Vasquez-Martinez Yesseny, Ohri Rachana V, Kenyon Victor, Holman Theodore R, Sepúlveda-Boza Silvia
Laboratorio de Investigación Científica Emory Black, Escuela de Medicina, Facultad de Ciencias Médicas, Universidad de Santiago de Chile, Casilla 442, Correo 2 Santiago, Chile.
Bioorg Med Chem. 2007 Dec 1;15(23):7408-25. doi: 10.1016/j.bmc.2007.07.036. Epub 2007 Aug 22.
Human lipoxygenase (hLO) isozymes have been implicated in a number of disease states and have attracted much attention with respect to their inhibition. One class of inhibitors, the flavonoids, have been shown to be potent lipoxygenase inhibitors but their study has been restricted to those compounds found in nature, which have limited structural variability. We have therefore carried out a comprehensive study to determine the structural requirements for flavonoid potency and selectivity against platelet 12-hLO, reticulocyte 15-hLO-1, and prostate epithelial 15-hLO-2. We conclude from this study that catechols are essential for high potency, that isoflavones and isoflavonones tend to select against 12-hLO, that isoflavons tend to select against 15-hLO-1, but few flavonoids target 15-hLO-2.
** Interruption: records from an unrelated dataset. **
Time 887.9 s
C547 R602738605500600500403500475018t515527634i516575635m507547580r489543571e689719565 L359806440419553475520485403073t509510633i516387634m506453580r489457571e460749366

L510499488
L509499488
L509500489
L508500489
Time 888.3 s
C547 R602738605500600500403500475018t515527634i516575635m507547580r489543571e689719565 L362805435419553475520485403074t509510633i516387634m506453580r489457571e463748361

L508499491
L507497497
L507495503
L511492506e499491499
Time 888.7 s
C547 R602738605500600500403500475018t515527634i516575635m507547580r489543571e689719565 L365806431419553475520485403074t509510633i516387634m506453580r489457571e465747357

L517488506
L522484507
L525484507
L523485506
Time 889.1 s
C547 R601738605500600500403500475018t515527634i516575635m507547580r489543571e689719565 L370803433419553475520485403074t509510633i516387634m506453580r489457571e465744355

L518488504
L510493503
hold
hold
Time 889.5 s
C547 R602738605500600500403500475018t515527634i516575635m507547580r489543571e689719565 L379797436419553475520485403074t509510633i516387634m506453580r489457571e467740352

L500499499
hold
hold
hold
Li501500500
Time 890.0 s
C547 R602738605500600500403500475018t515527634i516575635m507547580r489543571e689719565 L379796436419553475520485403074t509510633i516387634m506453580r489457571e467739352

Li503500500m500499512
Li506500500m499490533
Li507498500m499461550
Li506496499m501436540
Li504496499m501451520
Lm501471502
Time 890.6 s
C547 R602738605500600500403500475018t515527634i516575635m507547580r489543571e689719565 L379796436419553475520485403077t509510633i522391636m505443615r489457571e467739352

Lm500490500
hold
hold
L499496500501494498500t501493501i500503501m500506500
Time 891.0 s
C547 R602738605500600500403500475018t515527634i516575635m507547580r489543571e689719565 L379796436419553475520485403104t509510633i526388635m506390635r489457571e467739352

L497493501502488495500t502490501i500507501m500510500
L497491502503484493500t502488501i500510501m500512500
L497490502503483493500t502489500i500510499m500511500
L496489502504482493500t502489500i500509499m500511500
人类脂氧合酶(hLO)同工酶与多种疾病状态有关,并且因其抑制作用而备受关注。一类抑制剂,即黄酮类化合物,已被证明是有效的脂氧合酶抑制剂,但对它们的研究仅限于自然界中发现的那些化合物,其结构变异性有限。因此,我们进行了一项全面的研究,以确定黄酮类化合物对血小板12-hLO、网织红细胞15-hLO-1和前列腺上皮15-hLO-2的效力和选择性的结构要求。我们从这项研究中得出结论,儿茶酚对于高效力至关重要,异黄酮和异黄酮酮倾向于选择性抑制12-hLO,异黄酮倾向于选择性抑制15-hLO-1,但很少有黄酮类化合物靶向15-hLO-2。